The trend of offloading benefit costs that started with changing from lifetime pensions to 401k’s is still grinding along.
Raven Onthill
My guess is many young healthy people who haven’t experienced a major injury or illness will go for the cheap copper plans. This could hurt a lot.
Another Scott
@StringOnAStick: Good points in both your comments.
It doesn’t have to be this way. There are more efficient and sensible ways to fix these problems than coming up with plans that have lower benefits. But I know how politics works and the importance of incremental progress.
I just hope that any changes are actually making things better and not a “camel’s nose” type of thing…
Cheers,
Scott.
StringOnAStick
@Another Scott: The camel’s nose is indeed a risk when R’s are involved. Like is said here fairly often, we have to fight them every day.
Major Major Major Major
@Raven Onthill: hurt a lot? This is aimed at people who don’t have any insurance. David just estimated around a million more insured.

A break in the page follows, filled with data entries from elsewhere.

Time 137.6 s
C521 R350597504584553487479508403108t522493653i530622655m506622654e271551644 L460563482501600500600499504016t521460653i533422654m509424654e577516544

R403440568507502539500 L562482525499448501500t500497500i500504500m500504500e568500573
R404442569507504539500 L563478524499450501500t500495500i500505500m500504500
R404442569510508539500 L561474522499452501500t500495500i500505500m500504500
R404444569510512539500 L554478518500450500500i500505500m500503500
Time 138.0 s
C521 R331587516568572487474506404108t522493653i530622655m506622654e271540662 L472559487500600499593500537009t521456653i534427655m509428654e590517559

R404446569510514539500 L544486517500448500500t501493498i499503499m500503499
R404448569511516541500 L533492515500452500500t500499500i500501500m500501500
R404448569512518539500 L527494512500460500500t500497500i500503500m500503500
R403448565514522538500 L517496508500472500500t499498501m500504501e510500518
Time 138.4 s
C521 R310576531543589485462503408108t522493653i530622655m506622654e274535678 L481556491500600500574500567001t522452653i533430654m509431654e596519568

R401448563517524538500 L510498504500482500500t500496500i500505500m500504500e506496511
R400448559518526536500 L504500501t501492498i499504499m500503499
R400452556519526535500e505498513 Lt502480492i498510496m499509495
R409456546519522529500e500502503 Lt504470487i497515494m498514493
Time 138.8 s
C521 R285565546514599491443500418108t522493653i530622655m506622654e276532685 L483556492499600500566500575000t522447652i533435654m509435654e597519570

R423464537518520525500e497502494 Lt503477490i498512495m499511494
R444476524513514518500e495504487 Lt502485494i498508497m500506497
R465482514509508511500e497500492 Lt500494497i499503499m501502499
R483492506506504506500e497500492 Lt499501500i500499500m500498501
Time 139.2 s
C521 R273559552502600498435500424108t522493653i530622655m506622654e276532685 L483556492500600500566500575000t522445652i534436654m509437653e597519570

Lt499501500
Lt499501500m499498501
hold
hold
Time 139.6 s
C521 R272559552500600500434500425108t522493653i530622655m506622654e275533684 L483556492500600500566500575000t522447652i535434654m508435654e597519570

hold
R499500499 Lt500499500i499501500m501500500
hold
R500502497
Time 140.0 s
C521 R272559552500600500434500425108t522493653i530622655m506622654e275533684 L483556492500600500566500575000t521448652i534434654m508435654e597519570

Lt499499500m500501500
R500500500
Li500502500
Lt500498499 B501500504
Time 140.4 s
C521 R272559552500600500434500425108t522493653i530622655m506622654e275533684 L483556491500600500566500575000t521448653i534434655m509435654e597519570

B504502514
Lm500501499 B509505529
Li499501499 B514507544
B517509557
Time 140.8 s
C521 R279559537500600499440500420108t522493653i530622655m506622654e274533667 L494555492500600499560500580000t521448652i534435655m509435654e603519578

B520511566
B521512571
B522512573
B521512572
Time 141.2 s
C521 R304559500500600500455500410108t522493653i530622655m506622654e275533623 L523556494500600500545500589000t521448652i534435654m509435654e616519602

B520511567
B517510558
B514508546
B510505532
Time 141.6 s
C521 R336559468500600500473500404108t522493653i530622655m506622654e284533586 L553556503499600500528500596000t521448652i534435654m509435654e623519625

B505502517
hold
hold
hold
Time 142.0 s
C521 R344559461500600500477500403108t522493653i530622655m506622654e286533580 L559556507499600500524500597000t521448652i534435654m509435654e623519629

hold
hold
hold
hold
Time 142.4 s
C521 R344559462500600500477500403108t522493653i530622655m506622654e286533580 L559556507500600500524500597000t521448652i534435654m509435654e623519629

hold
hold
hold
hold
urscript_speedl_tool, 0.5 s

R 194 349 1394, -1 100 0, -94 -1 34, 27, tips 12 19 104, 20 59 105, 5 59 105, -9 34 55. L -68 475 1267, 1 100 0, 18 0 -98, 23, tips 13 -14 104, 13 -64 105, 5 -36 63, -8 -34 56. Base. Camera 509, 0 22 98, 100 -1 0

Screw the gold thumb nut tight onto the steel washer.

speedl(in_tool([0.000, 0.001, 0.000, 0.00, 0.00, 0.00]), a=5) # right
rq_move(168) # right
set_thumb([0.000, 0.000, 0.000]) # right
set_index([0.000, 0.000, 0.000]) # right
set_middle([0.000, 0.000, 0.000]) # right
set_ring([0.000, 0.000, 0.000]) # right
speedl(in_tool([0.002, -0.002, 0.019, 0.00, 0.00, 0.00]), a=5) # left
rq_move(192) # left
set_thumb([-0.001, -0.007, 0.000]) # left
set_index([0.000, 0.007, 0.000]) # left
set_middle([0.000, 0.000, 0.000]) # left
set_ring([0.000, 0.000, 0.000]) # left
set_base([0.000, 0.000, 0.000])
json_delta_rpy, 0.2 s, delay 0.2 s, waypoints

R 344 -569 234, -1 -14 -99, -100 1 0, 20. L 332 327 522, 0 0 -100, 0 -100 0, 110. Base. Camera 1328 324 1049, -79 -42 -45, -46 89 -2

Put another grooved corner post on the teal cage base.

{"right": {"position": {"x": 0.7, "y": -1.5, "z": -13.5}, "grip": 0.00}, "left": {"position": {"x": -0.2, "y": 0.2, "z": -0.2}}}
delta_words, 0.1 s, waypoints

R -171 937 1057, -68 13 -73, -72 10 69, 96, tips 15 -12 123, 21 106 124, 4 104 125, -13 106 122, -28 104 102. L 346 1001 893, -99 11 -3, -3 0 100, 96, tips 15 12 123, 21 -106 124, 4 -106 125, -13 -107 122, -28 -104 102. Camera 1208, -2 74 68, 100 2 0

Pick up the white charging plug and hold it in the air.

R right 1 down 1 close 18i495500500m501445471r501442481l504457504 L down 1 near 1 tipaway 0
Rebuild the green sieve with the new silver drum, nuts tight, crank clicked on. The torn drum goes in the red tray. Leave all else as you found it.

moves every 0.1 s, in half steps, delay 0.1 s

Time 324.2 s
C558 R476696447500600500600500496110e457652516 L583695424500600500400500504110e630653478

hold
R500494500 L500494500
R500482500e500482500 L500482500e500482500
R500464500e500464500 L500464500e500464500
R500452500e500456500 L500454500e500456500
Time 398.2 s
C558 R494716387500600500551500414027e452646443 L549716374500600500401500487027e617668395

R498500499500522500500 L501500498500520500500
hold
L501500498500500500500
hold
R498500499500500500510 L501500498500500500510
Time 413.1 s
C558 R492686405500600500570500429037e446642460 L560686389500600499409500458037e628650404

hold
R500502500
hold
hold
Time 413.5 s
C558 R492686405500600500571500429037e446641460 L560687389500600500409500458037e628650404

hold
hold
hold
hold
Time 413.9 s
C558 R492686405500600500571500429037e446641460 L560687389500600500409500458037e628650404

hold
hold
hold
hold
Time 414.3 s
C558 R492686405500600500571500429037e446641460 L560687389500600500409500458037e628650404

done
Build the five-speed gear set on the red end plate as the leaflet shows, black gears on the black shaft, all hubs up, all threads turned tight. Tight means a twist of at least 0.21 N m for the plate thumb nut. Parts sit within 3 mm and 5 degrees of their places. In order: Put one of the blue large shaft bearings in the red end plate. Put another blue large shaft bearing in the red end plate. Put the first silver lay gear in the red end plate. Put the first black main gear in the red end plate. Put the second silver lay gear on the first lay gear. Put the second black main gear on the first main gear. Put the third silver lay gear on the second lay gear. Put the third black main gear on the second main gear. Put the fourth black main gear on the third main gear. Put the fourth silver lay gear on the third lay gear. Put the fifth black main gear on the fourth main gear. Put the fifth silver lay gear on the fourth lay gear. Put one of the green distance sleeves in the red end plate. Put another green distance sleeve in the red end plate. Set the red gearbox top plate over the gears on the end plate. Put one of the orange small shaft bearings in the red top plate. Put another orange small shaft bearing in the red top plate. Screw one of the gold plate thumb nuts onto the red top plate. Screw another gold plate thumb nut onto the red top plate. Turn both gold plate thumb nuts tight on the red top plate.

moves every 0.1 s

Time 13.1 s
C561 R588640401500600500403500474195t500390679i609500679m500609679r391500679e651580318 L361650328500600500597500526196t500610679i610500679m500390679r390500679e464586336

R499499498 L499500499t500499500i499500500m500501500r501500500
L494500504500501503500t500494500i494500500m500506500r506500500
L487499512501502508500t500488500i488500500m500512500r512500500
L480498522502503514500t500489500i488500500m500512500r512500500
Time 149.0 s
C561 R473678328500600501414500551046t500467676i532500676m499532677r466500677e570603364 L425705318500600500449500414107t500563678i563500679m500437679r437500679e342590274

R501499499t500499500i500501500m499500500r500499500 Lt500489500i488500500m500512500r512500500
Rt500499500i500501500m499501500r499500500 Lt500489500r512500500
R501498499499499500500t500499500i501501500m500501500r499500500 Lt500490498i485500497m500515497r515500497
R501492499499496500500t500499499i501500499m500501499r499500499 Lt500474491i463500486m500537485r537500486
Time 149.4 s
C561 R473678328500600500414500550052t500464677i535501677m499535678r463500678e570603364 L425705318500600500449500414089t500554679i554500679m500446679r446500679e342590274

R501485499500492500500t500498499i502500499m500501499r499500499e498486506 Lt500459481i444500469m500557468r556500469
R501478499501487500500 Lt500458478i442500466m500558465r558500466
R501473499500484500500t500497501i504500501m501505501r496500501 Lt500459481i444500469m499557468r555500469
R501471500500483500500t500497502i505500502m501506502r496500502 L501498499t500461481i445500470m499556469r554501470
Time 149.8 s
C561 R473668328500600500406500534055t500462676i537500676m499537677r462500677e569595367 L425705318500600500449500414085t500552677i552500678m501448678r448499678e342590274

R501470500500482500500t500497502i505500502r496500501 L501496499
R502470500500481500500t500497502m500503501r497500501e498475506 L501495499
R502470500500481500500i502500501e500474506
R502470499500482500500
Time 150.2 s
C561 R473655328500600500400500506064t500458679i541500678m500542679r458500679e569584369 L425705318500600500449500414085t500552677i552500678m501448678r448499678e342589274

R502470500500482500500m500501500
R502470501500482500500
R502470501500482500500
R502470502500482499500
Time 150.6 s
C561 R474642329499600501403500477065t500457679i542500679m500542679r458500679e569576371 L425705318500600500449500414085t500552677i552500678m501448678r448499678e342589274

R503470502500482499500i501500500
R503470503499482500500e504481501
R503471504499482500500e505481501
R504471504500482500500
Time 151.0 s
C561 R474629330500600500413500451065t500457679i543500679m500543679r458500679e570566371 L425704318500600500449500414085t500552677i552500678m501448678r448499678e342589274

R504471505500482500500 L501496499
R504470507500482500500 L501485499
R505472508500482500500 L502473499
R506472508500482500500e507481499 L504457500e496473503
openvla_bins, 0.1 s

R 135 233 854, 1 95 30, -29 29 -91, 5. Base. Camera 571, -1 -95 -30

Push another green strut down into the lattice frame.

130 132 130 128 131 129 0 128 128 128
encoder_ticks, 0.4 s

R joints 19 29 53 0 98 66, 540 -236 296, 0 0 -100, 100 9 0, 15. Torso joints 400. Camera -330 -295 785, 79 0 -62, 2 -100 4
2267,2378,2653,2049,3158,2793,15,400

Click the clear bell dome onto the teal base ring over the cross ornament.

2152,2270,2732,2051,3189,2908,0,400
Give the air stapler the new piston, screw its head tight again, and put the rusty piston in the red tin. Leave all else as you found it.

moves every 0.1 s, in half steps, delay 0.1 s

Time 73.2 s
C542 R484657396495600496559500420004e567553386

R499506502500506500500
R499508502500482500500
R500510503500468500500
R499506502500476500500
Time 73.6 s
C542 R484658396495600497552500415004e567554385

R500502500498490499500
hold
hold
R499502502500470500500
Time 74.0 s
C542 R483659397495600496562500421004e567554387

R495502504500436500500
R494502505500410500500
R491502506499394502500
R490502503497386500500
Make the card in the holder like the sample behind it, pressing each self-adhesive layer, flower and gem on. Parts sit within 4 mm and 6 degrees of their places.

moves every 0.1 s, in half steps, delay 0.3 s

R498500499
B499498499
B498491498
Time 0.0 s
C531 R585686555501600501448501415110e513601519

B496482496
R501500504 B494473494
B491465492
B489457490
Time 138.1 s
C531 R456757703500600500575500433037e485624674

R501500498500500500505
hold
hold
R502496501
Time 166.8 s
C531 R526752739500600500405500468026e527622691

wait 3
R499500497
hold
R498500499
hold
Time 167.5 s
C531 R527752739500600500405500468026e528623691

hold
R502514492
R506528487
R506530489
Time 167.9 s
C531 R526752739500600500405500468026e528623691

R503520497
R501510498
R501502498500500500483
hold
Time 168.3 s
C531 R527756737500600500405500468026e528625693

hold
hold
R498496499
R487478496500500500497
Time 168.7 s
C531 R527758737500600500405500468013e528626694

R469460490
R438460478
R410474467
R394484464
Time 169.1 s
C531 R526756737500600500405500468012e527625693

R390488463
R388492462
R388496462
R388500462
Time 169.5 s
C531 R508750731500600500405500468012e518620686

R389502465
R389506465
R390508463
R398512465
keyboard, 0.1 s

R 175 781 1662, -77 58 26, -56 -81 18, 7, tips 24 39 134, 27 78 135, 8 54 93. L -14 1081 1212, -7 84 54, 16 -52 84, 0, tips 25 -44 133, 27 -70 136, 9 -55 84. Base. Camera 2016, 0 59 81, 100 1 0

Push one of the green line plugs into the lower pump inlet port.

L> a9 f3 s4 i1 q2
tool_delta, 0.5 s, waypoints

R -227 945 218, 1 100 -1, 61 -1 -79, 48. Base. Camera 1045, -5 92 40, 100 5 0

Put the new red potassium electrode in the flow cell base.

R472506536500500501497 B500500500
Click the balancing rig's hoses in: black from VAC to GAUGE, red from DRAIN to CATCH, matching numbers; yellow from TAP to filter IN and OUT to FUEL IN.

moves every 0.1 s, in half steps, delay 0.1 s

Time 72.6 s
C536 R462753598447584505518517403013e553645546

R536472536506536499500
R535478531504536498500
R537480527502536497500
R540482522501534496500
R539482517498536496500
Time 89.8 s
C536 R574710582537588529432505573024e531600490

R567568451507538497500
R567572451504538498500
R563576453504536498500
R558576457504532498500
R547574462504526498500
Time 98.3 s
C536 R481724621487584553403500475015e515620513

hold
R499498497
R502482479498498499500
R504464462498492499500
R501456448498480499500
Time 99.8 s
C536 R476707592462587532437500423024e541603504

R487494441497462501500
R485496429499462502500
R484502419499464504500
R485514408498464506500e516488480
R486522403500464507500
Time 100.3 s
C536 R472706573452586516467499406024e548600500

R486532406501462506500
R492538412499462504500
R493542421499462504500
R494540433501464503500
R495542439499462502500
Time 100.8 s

I really don’t get the freak out here.
Another Scott
@Major Major Major Major: Dunno if I’d call it a “freak-out”. More of a “show me” that it won’t make things worse.
Cheers,
Scott.
Brachiator
@MazeDancer:
Good point. I keep hearing from self employed people that available ACA plans don’t work well for them.
Seth Owen
We are down to ‘copper.’ What’s going to be the next, even cheaper, plan? Iron? Lead? Mercury?
Raven Onthill
@Major Major Major Major: Because it could take members and funding away from better-paying plans. Depends on the details, but not hopeful that it will be made to work well.
Anne Paulson
People always talk about the healthy young people who don’t have insurance, but forget the healthy olds who do, for whom the Copper is a no-brainer over Bronze. For me, 10-15% of my premium is maybe $1500. Hmm, should I save $1500 to raise my deductible from $6750 to $10,000? I would be worse off only if my deductible expenses were greater than $8250, which is unlikely. Most likely an extra $1500 will be switched from paying health costs for a sick person to buying bike parts for me. Good for me, but is this the system we want?